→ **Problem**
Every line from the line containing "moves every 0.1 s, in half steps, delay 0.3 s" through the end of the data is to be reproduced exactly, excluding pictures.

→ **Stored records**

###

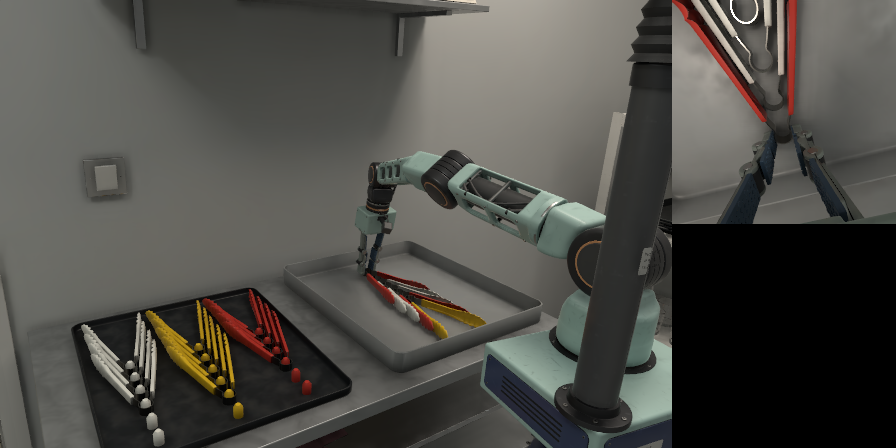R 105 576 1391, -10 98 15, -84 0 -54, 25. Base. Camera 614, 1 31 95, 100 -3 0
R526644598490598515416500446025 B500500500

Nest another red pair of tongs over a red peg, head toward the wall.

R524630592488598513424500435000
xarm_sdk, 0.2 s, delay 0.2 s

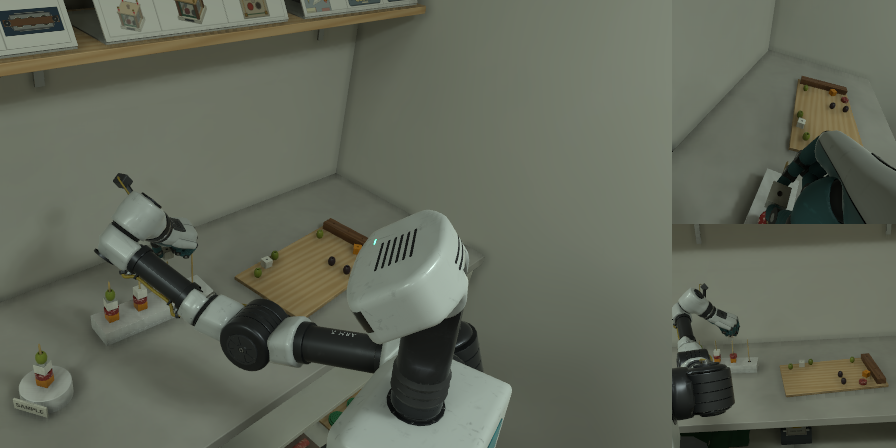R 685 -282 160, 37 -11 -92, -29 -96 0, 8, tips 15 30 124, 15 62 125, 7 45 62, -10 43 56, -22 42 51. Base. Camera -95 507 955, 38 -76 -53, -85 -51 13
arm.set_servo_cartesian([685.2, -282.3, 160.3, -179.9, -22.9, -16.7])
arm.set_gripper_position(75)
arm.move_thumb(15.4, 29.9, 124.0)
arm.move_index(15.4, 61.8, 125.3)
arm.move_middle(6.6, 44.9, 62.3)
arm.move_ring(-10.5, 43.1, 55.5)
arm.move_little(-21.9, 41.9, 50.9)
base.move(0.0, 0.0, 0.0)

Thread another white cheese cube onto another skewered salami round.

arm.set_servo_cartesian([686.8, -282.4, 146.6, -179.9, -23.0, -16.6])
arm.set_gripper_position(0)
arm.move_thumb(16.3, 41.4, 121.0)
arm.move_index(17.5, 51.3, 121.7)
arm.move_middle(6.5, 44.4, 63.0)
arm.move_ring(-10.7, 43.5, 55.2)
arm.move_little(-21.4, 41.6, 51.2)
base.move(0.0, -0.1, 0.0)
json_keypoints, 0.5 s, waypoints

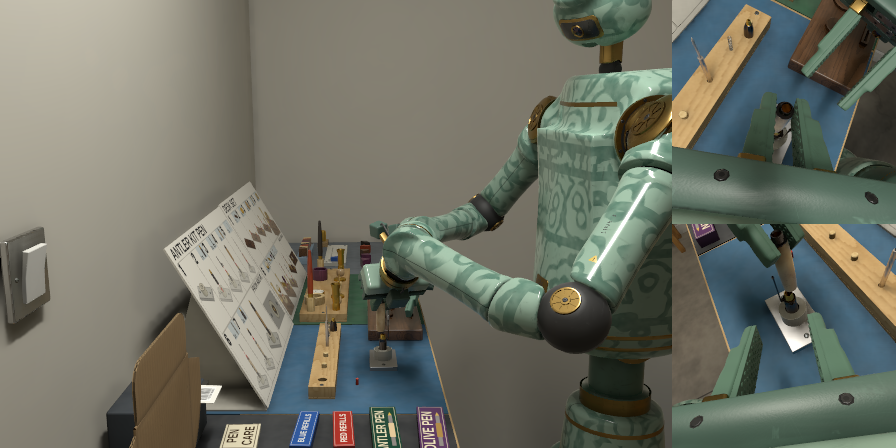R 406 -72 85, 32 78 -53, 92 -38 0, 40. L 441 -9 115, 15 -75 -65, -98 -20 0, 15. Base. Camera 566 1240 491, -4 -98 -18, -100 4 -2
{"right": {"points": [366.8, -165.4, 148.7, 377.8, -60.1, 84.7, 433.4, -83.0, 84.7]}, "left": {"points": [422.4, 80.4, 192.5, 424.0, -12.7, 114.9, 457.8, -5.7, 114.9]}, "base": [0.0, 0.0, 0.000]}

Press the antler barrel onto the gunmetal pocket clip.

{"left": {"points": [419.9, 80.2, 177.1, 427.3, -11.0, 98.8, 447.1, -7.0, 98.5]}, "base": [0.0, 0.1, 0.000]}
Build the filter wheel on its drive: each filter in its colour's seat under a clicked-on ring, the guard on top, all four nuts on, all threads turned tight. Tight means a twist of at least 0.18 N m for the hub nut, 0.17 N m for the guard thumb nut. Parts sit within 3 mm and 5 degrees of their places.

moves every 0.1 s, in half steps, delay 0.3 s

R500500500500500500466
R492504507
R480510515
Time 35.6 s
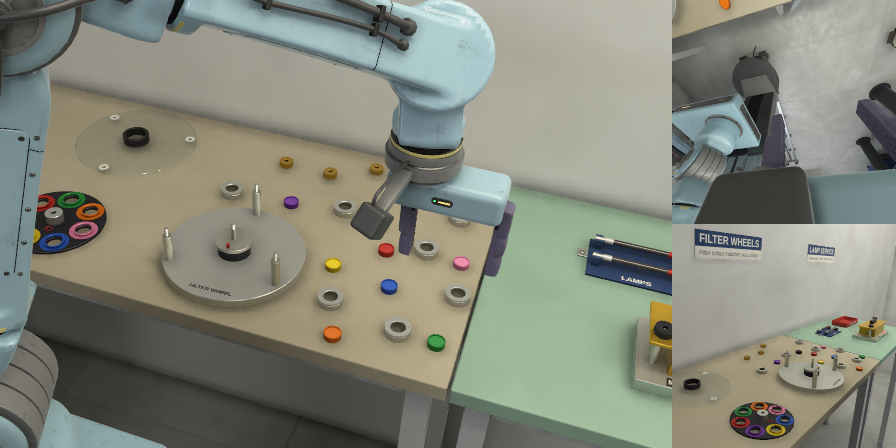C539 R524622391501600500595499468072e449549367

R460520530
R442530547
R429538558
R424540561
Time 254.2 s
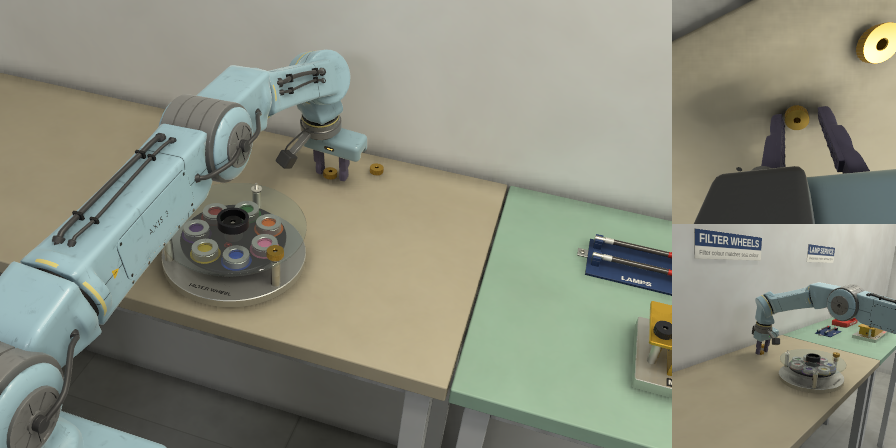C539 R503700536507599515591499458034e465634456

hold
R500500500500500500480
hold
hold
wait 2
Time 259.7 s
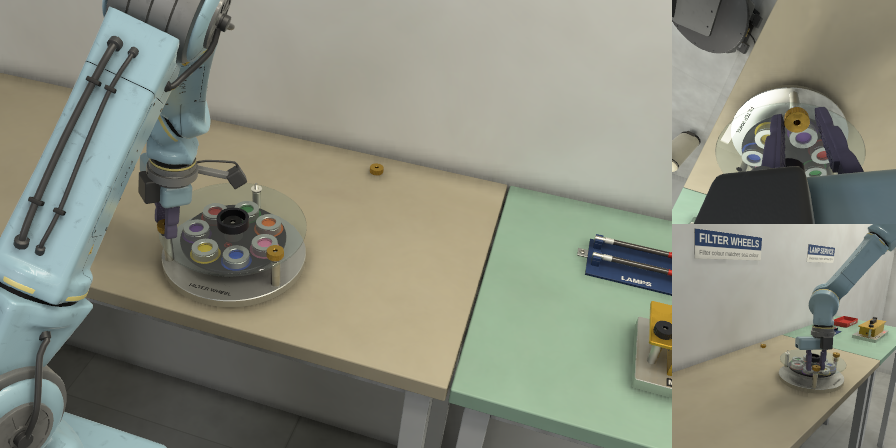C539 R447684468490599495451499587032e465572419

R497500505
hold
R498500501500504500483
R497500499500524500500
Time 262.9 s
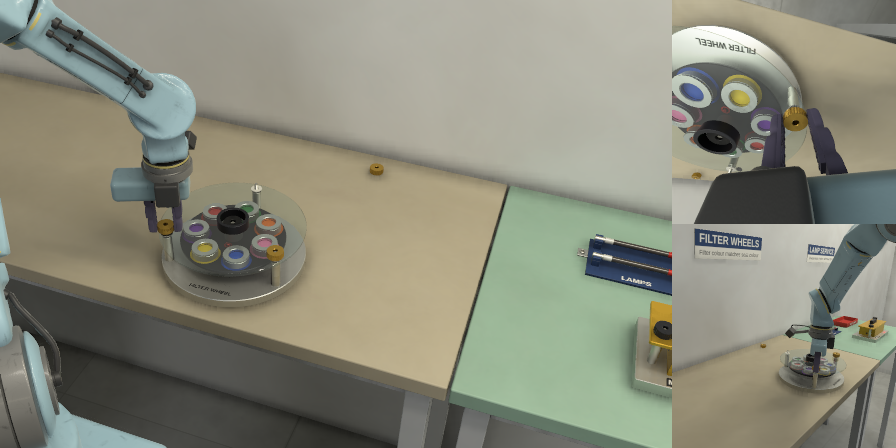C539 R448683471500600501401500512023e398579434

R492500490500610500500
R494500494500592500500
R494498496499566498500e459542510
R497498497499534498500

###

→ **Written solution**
moves every 0.1 s, in half steps, delay 0.3 s

R500500500500500500466
R492504507
R480510515
Time 35.6 s
C539 R524622391501600500595499468072e449549367

R460520530
R442530547
R429538558
R424540561
Time 254.2 s
C539 R503700536507599515591499458034e465634456

hold
R500500500500500500480
hold
hold
wait 2
Time 259.7 s
C539 R447684468490599495451499587032e465572419

R497500505
hold
R498500501500504500483
R497500499500524500500
Time 262.9 s
C539 R448683471500600501401500512023e398579434

R492500490500610500500
R494500494500592500500
R494498496499566498500e459542510
R497498497499534498500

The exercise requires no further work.